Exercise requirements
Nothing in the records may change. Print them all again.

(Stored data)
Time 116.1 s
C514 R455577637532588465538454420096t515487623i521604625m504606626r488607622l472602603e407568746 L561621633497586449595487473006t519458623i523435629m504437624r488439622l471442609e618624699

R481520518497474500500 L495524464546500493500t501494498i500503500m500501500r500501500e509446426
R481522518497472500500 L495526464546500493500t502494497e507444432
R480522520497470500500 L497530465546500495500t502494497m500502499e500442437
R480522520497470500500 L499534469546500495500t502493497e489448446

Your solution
Time 116.1 s
C514 R455577637532588465538454420096t515487623i521604625m504606626r488607622l472602603e407568746 L561621633497586449595487473006t519458623i523435629m504437624r488439622l471442609e618624699

R481520518497474500500 L495524464546500493500t501494498i500503500m500501500r500501500e509446426
R481522518497472500500 L495526464546500493500t502494497e507444432
R480522520497470500500 L497530465546500495500t502494497m500502499e500442437
R480522520497470500500 L499534469546500495500t502493497e489448446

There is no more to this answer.